This book was about a boy named Omri and his small Indian toy.
Omri also receives a white metal medicine cupboard from his brother. The only key in the house that fits the cupboard's lock is the key to Omri's great-grandmother's jewelry box.
Omri puts the plastic figurine in the cupboard and locks it with the key, only to discover the following morning that the figurine has come to life as a three-inch tall Iroquois man.
After a bewildering first encounter, Omri hastily locks the man back into the cupboard to prevent his discovery while Omri is away at school, only to be crestfallen when he returns home to find the man returned to lifeless plastic. Curious, Omri relocks the figurine in the cupboard and it comes to life once more.
Though the tiny man, whose name is Little Bear Little Bull in some editionsinitially believes that Omri is a god, he quickly realizes that Omri is only an ordinary, albeit giant, boy, and proceeds to boss him around.

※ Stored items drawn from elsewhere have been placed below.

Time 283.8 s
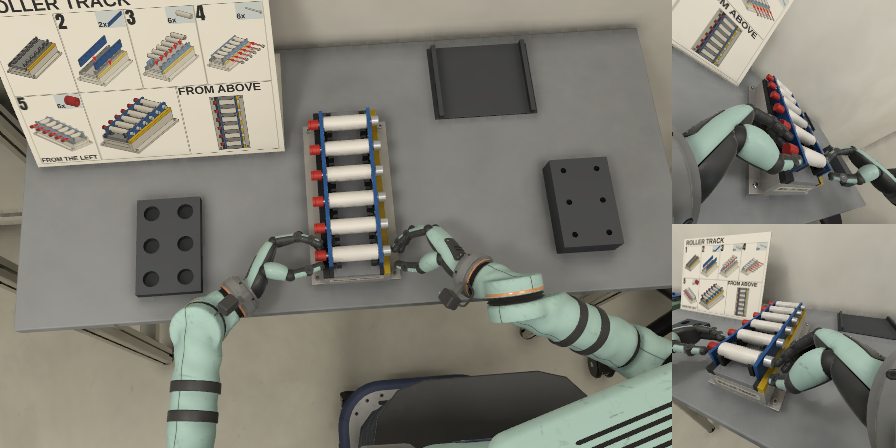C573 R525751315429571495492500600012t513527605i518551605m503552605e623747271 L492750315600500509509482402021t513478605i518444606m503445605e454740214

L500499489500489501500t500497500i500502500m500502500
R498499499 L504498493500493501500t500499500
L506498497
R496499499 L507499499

Little Bear explores the house and garden, while Omri provides for Little Bear's needs. Little Bear's rejection of the gift of a tipi as Iroquois live in longhouses leads Omri to research more about the Iroquois people, causing him to rethink some of his stereotypical views of American Indians and to realize that Little Bear is a real person with a history and culture.
Omri is particularly affected when a plastic figure of an elderly Native American chief dies of shock upon being brought to life. Little Bear, however, claims the old chief's headdress, as he is the only one around to take the title, and becomes more demanding than ever.

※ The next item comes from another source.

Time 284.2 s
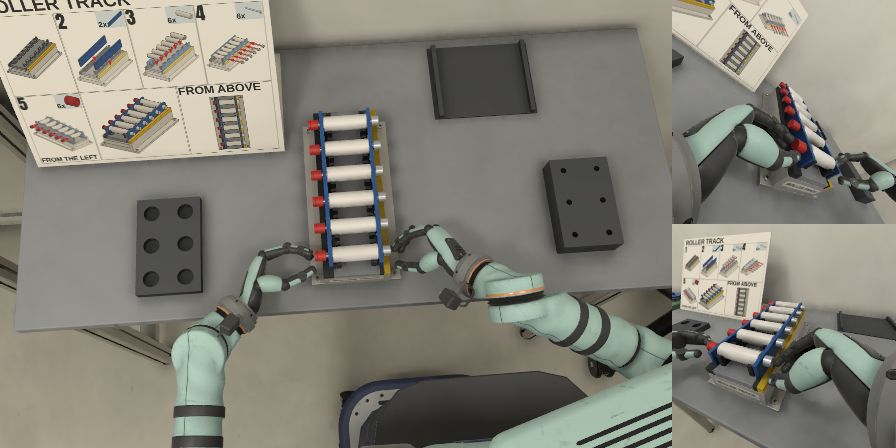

Patrick offers Omri a gift of a plastic cowboy so that Omri can play properly with his toy "Indian. Overwhelmed with excitement, Patrick urges Omri to bring loads of plastic people to life, while Omri protests that the people would be real, not toys to be played with.
Nevertheless, Patrick uses the cupboard without Omri's knowledge, bring to life the plastic cowboy, who turns out to be a man named Boone from an entirely different place and time as Little Bear. The two tiny men mistrust one another from the start, with Boone deriding Little Bear as "savage" and "dirty.
Little Bear is immediately guilty, but does not know enough medicine to save Boone, while the boys are far too large to help. Omri brings to life the figure of a World War I medic, who turns out to be a man named Tommy from the trenches of France.
Tommy, believing that this is a strange dream, saves Boone's life before being transported back through the cupboard. Little Bear continues to treat Boone's injuries and the two gradually come to trust one another.
This incident finally impresses upon Patrick that the tiny people are not toys. Though both boys have become attached to Boone and Little Bear, they agree to return everyone to their own time.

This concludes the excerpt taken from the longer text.